Wer einen ukrainischen Pass dabei hat, muss das Papier nur kurz für eine Kopie aus der Hand geben, die Polizei erfasst die Namen der Ankommenden, das war's. Drittstaatler dagegen werden erkennungsdienstlich erfasst, erklärt Polizeisprecher Marc Aigner. Auch dann, wenn die Person einen Pass hat und nachweist, sich bei Kriegsbeginn legal in der Ukraine aufgehalten zu haben. Von dieser Person macht die Polizei ein Foto und nimmt Fingerabdrücke.

Diskriminierung sei das nicht, betont der Sprecher und erklärt den Hintergrund. Ukrainer seien, ganz unabhängig vom Krieg, "Positivstaatler". So heißen im Polizeijargon Menschen aus einem Staat, der auf der sogenannten Positivliste steht. Bürger dieser Staaten dürfen ohne Visum einreisen und für drei Monate bleiben, zum Beispiel als Touristen.

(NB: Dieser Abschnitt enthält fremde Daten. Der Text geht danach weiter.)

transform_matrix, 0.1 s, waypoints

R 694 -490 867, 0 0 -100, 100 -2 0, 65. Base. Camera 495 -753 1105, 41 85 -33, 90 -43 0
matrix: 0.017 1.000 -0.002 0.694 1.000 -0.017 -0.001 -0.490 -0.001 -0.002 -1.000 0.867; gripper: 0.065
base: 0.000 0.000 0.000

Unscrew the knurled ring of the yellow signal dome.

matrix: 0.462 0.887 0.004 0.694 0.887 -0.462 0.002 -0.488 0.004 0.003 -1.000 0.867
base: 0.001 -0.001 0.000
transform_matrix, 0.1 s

Wer die Staatsangehörigkeit eines Landes hat, das nicht auf der Positivliste steht, und ohne Visum einreist, gegen den werde routinemäßig ein Verfahren wegen illegaler Einreise eröffnet. Bei Asylbewerbern geschieht dies in der Regel, wobei das Verfahren nach dem Stellen des Asylantrags ruht; am Ende bleibt es meist ohne Konsequenzen für die Flüchtlinge. Solch ein Verfahren wäre eigentlich auch bei Drittstaatlern aus der Ukraine einzuleiten. Gemäß Verordnung des Bundesinnenministeriums aber gelte laut Sprecher für diese Gruppe eine Ausnahme: Der Staat sieht ab von einer möglichen Strafverfolgung. Die erkennungsdienstliche Behandlung jedoch findet weiterhin statt.

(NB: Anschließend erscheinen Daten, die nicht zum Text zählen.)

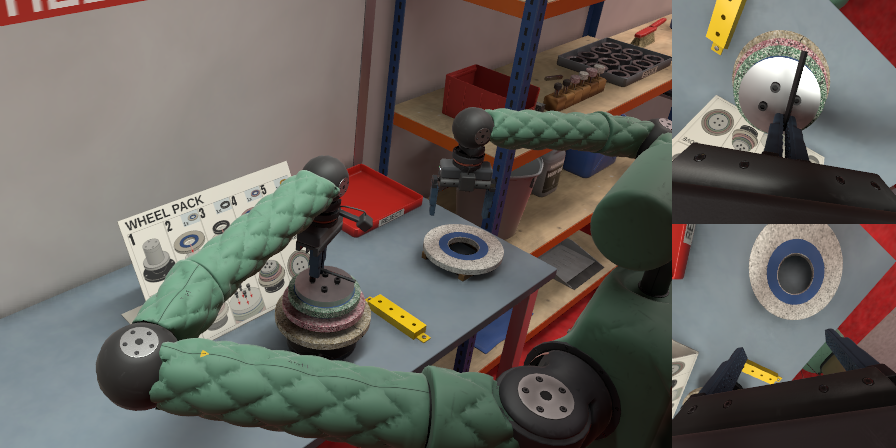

"Bedenklich" findet das Thomas Lechner, Stadtrat der Linken. Es sei psychologisch denkbar ungünstig, die Geflüchteten ungleich zu behandeln, "sie kommen alle aus dem gleichen Krieg". Die Registrierung laufe bisher völlig reibungslos, betont Polizeisprecher Aigner. Mittels Dolmetschern erkläre man den Angekommenen das Prozedere. Alles laufe "absolut kooperativ".